The movie was called "L'âge de raison" or the Age of reason.

You know when you are 7? In France, we call this like that because this is the time you think you are always right.

Story short, this was this very successful woman who totally forgot about her childhood and past as she is so busy and focused on her carrier, meetings, investments, contracts and financial growth of her company. Until she receives all this letters from the 7 year-old she was.
As a little girl, she went to see a Notary and asked him to send all this letters to herself 25 or 30 years later. This Notary was s touched he kept his promise. Now old and retired, this is his last duty.
Of course, her life was turned upside-down by all this and it ended well.

It made me think about me, before. How was I? What did I wanted to be? How did I hope my life would be? When I was a teenager with a head full of dream?

At around 7 or 8, with my childhood friend Charles
Well, when I was a kid/teen, I was dreaming of being:

- A veterinary surgeon for wild animals (specially wolves and lions)
- A circus acrobat and trapeze artist
- Live in a Gipsy community, bare feet and long skirts, riding horses on the beach of Camargue (don't ask why, I always thought I must have Gipsy roots)
- Live in Jamaica and play drums all day long, listening to Bob Marley

Until I was 14, I wanted to be a vet. Then I had a week internship in our friend's clinic.
I discovered that being a vet includes put down animals. And it cured me from wanting to be one.

I kept my circus dream for quite a long time. My cousin introduced me to circus life when we were 6 years old. She now lives from it. When I was living in Paris and she would come to visit from Switzerland, we used to have mini-acrobatic shows in from of Pompidou museum, in the streets.
We did this until I was 19 and got an unrelated big injury on my back that left me unable to do sports for a couple of years. Now, one of my favorite things in life is still looking at Circus and dance shows.

My cousin Melissa, artist extraordinaire.
About the two next dreams, it lasted until, well... now.
It started at 14 when my childhood friend, Charles and I, dreamt of living in Jamaica, play drums and do skateboard for a living. With some friends, we wanted to create a community where we would all live together and raise our kids as a big hippy community.

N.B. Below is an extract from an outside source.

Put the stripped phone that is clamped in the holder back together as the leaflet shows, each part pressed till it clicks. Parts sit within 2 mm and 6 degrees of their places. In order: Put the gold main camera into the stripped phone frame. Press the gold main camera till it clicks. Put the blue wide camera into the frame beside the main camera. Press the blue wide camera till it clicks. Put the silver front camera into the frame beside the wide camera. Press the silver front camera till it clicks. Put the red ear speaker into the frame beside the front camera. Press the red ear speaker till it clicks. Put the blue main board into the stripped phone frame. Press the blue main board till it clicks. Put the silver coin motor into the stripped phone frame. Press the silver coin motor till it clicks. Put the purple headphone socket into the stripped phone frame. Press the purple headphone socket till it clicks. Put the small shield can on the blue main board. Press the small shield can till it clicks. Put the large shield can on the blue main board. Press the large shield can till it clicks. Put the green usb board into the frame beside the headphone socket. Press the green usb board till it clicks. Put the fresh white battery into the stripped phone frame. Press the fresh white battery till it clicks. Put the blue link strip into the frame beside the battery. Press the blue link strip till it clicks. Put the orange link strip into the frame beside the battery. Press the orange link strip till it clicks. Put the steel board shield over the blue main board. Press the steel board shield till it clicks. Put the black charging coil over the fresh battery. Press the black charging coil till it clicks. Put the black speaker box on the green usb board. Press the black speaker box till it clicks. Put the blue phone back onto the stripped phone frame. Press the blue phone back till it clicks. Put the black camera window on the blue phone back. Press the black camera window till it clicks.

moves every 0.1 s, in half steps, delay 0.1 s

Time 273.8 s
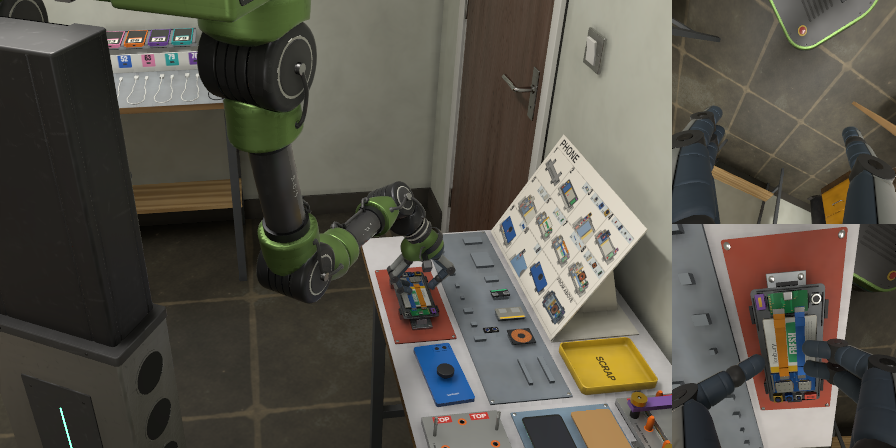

My childhood friend, Charles a year ago in the Philippines
when he became the Godfather of Alia.
Looking back, I can say... I did not lost myself much since I was a kid!

Now living on a small Island in the Philippines, walking bare feet on the sand everyday, playing drums with Daddy Yo and Alia. Living how I wanted to live my life.

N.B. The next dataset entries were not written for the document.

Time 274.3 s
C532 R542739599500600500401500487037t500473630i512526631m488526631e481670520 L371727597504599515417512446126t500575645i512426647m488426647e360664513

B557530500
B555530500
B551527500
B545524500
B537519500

That is also how I want to raise Alia. Without her loosing the kid in her. So she can grow with her dreams and be who she wants to be, how she wants to be.

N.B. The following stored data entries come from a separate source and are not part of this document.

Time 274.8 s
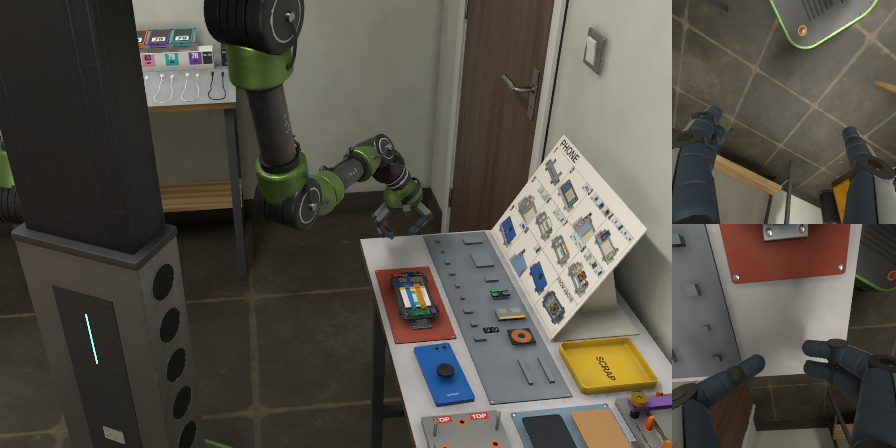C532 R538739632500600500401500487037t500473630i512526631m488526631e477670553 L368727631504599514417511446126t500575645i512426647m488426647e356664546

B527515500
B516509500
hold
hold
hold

I will tell her that I will love her whatever the way she chooses. I will teach her at the end of the day, it is more important to be happy inside than pleasing others.

So in our house, she is allowed to make noise, eat with her hands, climb everything, choose to wear her denim short with a striped shirt and dots shoes, roll of the floor to play, spill water, write on the walls with a pencil, make a mess and help us clean. She is just a little kid and we are two big ones. Still.



December 1, 2013

It's been too long, my friends.


It's been five months since my last post.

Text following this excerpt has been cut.